Aptitude - Time and Work - Discussion

Good explanation. Thank you all.

@Ankush

Here is answer for your question.

Take LCM of 36, 42 & 48 i.e. 1008
Now Rehman and Sandeep star work and worked for 6 days.
Now per day work of Rehman = 1008/36 = 28
And per day work of Sandeep = 1008/42=24
Together they have completed per day work = 28+24=52.
Now in 6 days, they completed 52*6 = 312 work out of 1008.
Now last 10 days again Rehman and Sandeep worked so the work completed in 10 days = 52*10=520.
So total work completed by Rehman and Sandeep = 312+520=832.
Remaining work = 1008-832= 176 which is completed by Abbas alone and Abbas per day work is 1008/48= 21.
So Abbas worked for 176/21 Days.
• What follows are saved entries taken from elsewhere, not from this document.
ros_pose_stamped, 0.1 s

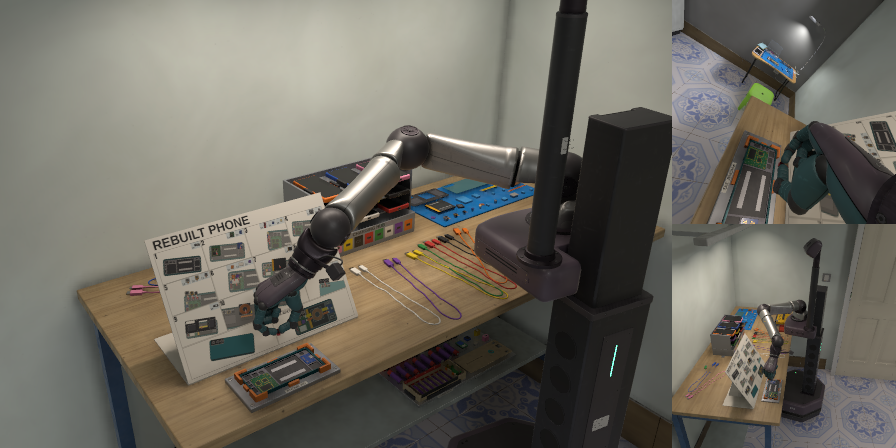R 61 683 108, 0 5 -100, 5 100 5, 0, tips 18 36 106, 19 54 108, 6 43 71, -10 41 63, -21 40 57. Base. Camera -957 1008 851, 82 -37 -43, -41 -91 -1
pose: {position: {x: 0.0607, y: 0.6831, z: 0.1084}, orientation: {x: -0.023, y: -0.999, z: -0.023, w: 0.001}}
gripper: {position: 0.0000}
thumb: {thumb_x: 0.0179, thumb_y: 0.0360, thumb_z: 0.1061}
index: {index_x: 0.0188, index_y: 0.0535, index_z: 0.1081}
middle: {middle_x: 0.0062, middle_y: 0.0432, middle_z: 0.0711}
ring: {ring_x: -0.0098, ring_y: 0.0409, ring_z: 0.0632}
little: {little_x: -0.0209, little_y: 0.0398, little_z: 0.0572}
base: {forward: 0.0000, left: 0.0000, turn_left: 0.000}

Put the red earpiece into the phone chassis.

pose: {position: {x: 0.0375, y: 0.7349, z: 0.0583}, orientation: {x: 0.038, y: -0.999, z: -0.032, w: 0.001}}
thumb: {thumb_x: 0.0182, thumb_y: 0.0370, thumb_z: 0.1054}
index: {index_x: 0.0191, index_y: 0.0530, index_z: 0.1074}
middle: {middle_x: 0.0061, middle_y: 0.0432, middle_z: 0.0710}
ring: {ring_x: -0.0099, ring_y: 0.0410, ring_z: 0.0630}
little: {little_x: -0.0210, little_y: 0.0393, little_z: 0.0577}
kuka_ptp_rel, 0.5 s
Or 8 8/21 days.

[A's 1day work = 1/18.

In how many days(x) =1/3 of total work.]
Cross multiplication:
1*1/3=1/18*x
X=6 days.

I have a question that while B is working for 10 days is A remains idle? because nothing is mentioned about that in the question.

A=> 18days.
B=> 15days.
B left after 10 days of work then the remaining work of B have to be done by A,
L.C.M. of 18 & 15 =>90.
The efficiency of A is 5 and of B is 6,
work done by B is 6*10=60,
then 90-60=30 (here 90 is L.C.M.)
then work done by A is 30/5 = 6days.

1/18 WORK DONE IN 1 DAY.
1/3 WORK DONE IN X DAY.
X*1/18 = 1/3,
X = 18/3 = 6.

A can do it in 18 days.
B can do it in 15 days.

Take LCM of those 18 and 15 I.e., 90.

Consider total work as 90,
ThenA's efficiency = total work/time taken by A.
=>90/18=5.
Similarly for B=>90/15=6.
So B's 10days work is 10*6=60.
Remaining work is 90-60=30.

Time taken by A to complete a work is =remaining work/efficiency of A.
=>30/5 = 6days.

How to calculate the remaining work that is 1/3?

Please, anyone, clear it.

TAKE LCM of 18 & 90 and divide by the days
5-A-18.
6-B-15.

First B do work for 10 days, means 10*6 = 60 already done left work(30) is done by A alone so divide 30/5=6.

And 6 is the answer

Can't get it. Please explain me clearly.